These integrated approaches allow researchers to track changes in microbial populations, identify key lipase-producing organisms, and evaluate the effectiveness of remediation strategies. Understanding microbial community dynamics and lipase expression is essential for optimising lipase-mediated environmental bioremediation. By integrating microbial ecology, molecular biology, and enzymology, researchers can develop more effective strategies for degrading lipid-rich pollutants and improve the sustainability of environmental cleanup technologies [111].

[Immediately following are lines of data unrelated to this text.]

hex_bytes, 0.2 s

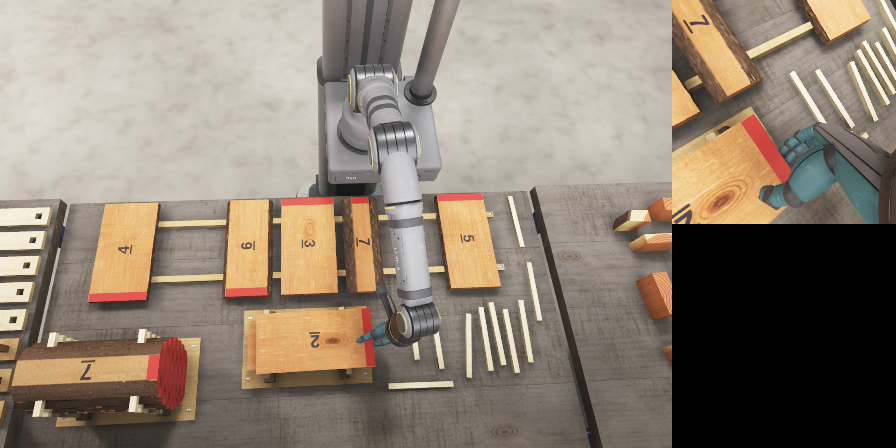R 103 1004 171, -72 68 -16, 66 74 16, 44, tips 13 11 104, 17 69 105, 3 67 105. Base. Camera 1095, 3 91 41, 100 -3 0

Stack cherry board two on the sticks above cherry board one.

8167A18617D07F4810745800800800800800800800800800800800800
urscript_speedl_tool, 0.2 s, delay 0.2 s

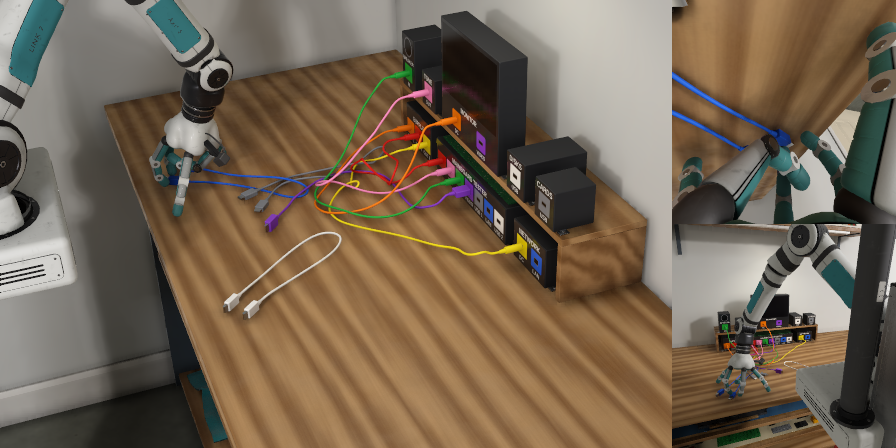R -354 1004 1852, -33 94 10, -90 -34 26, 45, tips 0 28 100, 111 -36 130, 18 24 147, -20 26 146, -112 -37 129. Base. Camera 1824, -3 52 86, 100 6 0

7. Challenges and Knowledge Gaps in Lipase-Based Bioremediation

Despite increasing interest in lipase-mediated bioremediation for the degradation of lipid-rich pollutants, hydrocarbons, and ester-containing contaminants, several technical, ecological, and translational barriers continue to limit widespread implementation. Addressing these challenges is essential for transitioning from laboratory-scale feasibility to robust environmental applications.

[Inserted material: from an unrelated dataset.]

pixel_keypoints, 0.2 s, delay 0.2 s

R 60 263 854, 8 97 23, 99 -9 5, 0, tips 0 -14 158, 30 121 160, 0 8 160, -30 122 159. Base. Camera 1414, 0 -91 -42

7.1. Operational and Environmental Constraints

Lipase activity is highly sensitive to environmental fluctuations, with performance often compromised in complex field matrices where pH, temperature, salinity, and co-contaminants cannot be precisely controlled. This sensitivity significantly reduces biodegradation efficiency in real-world scenarios compared to optimized laboratory conditions. Recent studies have documented that hydrophobic pollutants, such as petroleum hydrocarbons, exhibit severely limited bioavailability due to strong sorption to soil organic matter and mineral surfaces, creating substantial mass-transfer barriers that impede effective enzyme-substrate interactions [8]. While surfactants and biosurfactants can enhance substrate accessibility by emulsifying lipid-rich contaminants, their application introduces additional costs and potential ecological trade-offs that remain inadequately characterized in long-term environmental contexts [76].
The presence of toxic co-pollutants in heavily contaminated sites further exacerbates these challenges by impairing both native microbial communities and exogenous enzyme systems, necessitating the development of more resilient biocatalytic approaches or engineered microbial consortia capable of withstanding harsh conditions [94].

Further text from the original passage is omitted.